Regardless of how long you’ve lived in Laguna, the town always seems willing to show you something new. Even for those who know every nook and cranny, and all the city’s hidden secrets, there are nonetheless fresh ways to experience old gems. Last week, when local poet and writer Ellen Giradeau Kempler offered me a guided tour of Laguna’s Poetry Trail, I expected to discover some creative voices and original perspectives on our public art. But I never imagined how much I’d learn about the places I pass every day. 

After living in town for nearly 25 years, I’d never seen the koi pond, stocked with swimming turtles, tucked inside the Water District’s “Waterwise Garden.” While I’ve walked by Road Blossoms (a seating sculpture created by Kyungmi Shin and Todd Gray) countless times on my way into Whole Foods, I’d never paid attention to all those mosaic details. And though I’ve seen several photos of Raymond Persinger’s poetic stained-glass screen located in Brown’s Park (entitled Sight and Sound), I’d never visited in person. 

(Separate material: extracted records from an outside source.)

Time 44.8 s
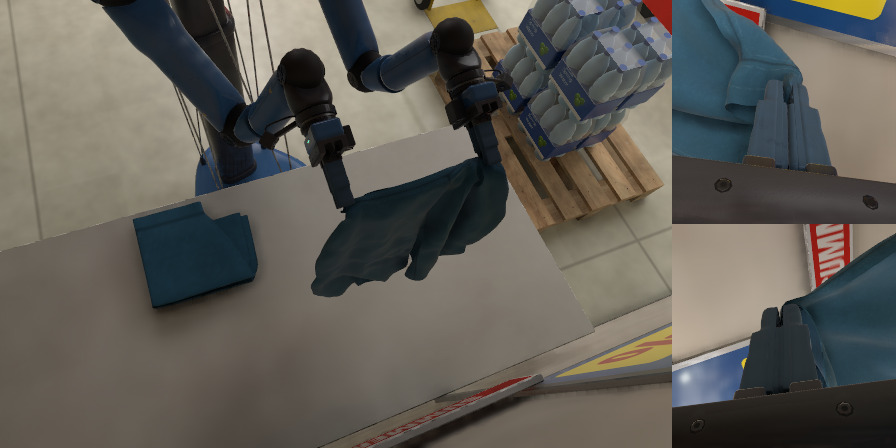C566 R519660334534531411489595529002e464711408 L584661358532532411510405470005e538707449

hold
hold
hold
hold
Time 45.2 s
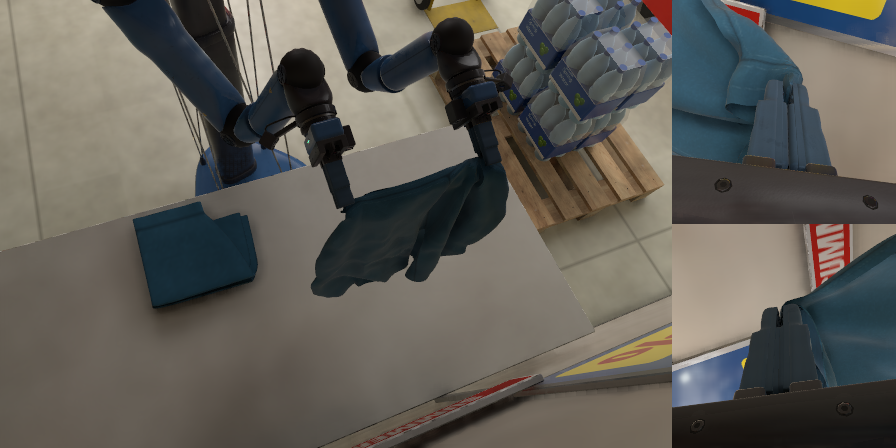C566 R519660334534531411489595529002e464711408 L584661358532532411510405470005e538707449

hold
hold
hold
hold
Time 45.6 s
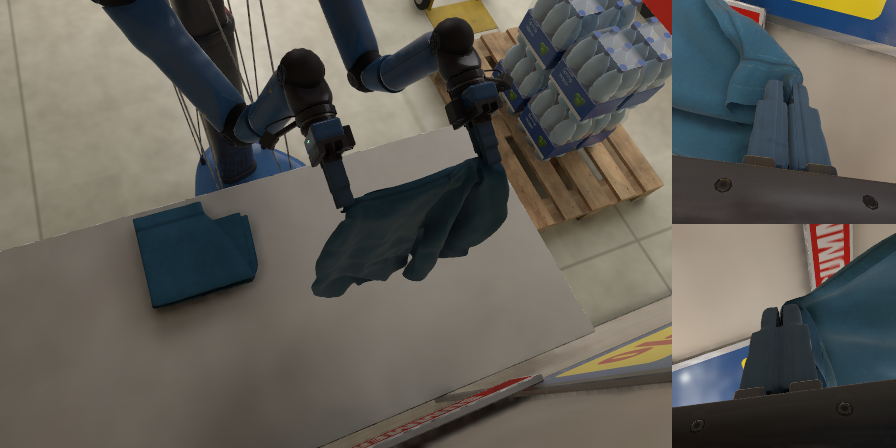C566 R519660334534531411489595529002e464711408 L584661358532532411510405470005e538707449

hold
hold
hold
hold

Beyond that, though I’ve seen much of our town’s art, I haven’t taken enough time to reflect on it. Nor have I experienced it through someone else’s imaginative point of view. That’s what the Poetry Trail offers – lots of art, some Laguna history, local poetry and a little exercise. It’s a reminder to slow down and take our town in and it gives us an opportunity to see old treasures anew.

“Laguna was founded as an art colony, and visual art has always had a strong presence here,” said Kempler. “But we have also become a cultural arts destination. It’s time we recognize the role creative writers have in contributing to a healthy and thriving arts community.”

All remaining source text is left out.